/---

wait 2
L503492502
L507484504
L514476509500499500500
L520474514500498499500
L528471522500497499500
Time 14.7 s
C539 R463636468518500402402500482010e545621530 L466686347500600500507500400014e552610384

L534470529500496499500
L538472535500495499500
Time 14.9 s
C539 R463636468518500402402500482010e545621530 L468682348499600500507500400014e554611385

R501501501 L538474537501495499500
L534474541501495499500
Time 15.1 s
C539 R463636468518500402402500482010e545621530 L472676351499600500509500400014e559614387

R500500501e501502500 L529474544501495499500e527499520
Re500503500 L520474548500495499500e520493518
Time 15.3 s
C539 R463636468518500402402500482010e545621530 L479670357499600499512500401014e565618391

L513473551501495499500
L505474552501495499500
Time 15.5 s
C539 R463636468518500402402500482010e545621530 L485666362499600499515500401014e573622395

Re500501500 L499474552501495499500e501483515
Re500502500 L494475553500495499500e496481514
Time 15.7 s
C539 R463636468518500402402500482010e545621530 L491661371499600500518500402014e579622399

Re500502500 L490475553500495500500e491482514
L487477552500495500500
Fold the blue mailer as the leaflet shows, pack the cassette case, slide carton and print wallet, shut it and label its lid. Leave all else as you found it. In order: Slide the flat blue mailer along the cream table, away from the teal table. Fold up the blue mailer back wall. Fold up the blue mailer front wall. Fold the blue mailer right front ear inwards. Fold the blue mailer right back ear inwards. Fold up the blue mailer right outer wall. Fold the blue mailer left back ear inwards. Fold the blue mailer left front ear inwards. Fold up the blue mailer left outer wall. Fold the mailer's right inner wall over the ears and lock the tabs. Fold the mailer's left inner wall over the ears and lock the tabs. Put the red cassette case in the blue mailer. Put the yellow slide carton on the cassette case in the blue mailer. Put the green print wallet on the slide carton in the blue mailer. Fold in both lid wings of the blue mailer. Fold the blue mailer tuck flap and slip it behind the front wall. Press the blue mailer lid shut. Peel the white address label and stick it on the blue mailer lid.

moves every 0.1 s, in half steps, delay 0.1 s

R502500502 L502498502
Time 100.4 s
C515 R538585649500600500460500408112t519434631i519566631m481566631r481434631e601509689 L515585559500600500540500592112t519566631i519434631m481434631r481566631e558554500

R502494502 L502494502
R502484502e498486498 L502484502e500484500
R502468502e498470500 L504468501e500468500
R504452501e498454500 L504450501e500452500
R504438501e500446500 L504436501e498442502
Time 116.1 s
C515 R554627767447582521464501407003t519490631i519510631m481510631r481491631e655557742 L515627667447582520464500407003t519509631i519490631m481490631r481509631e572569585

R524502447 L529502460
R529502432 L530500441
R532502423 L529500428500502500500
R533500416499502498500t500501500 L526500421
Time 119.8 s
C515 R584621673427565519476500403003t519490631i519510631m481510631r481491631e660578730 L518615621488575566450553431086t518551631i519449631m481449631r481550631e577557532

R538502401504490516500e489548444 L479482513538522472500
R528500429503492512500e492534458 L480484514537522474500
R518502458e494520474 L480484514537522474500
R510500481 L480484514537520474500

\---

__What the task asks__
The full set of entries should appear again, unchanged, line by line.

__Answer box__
wait 2
L503492502
L507484504
L514476509500499500500
L520474514500498499500
L528471522500497499500
Time 14.7 s
C539 R463636468518500402402500482010e545621530 L466686347500600500507500400014e552610384

L534470529500496499500
L538472535500495499500
Time 14.9 s
C539 R463636468518500402402500482010e545621530 L468682348499600500507500400014e554611385

R501501501 L538474537501495499500
L534474541501495499500
Time 15.1 s
C539 R463636468518500402402500482010e545621530 L472676351499600500509500400014e559614387

R500500501e501502500 L529474544501495499500e527499520
Re500503500 L520474548500495499500e520493518
Time 15.3 s
C539 R463636468518500402402500482010e545621530 L479670357499600499512500401014e565618391

L513473551501495499500
L505474552501495499500
Time 15.5 s
C539 R463636468518500402402500482010e545621530 L485666362499600499515500401014e573622395

Re500501500 L499474552501495499500e501483515
Re500502500 L494475553500495499500e496481514
Time 15.7 s
C539 R463636468518500402402500482010e545621530 L491661371499600500518500402014e579622399

Re500502500 L490475553500495500500e491482514
L487477552500495500500
Fold the blue mailer as the leaflet shows, pack the cassette case, slide carton and print wallet, shut it and label its lid. Leave all else as you found it. In order: Slide the flat blue mailer along the cream table, away from the teal table. Fold up the blue mailer back wall. Fold up the blue mailer front wall. Fold the blue mailer right front ear inwards. Fold the blue mailer right back ear inwards. Fold up the blue mailer right outer wall. Fold the blue mailer left back ear inwards. Fold the blue mailer left front ear inwards. Fold up the blue mailer left outer wall. Fold the mailer's right inner wall over the ears and lock the tabs. Fold the mailer's left inner wall over the ears and lock the tabs. Put the red cassette case in the blue mailer. Put the yellow slide carton on the cassette case in the blue mailer. Put the green print wallet on the slide carton in the blue mailer. Fold in both lid wings of the blue mailer. Fold the blue mailer tuck flap and slip it behind the front wall. Press the blue mailer lid shut. Peel the white address label and stick it on the blue mailer lid.

moves every 0.1 s, in half steps, delay 0.1 s

R502500502 L502498502
Time 100.4 s
C515 R538585649500600500460500408112t519434631i519566631m481566631r481434631e601509689 L515585559500600500540500592112t519566631i519434631m481434631r481566631e558554500

R502494502 L502494502
R502484502e498486498 L502484502e500484500
R502468502e498470500 L504468501e500468500
R504452501e498454500 L504450501e500452500
R504438501e500446500 L504436501e498442502
Time 116.1 s
C515 R554627767447582521464501407003t519490631i519510631m481510631r481491631e655557742 L515627667447582520464500407003t519509631i519490631m481490631r481509631e572569585

R524502447 L529502460
R529502432 L530500441
R532502423 L529500428500502500500
R533500416499502498500t500501500 L526500421
Time 119.8 s
C515 R584621673427565519476500403003t519490631i519510631m481510631r481491631e660578730 L518615621488575566450553431086t518551631i519449631m481449631r481550631e577557532

R538502401504490516500e489548444 L479482513538522472500
R528500429503492512500e492534458 L480484514537522474500
R518502458e494520474 L480484514537522474500
R510500481 L480484514537520474500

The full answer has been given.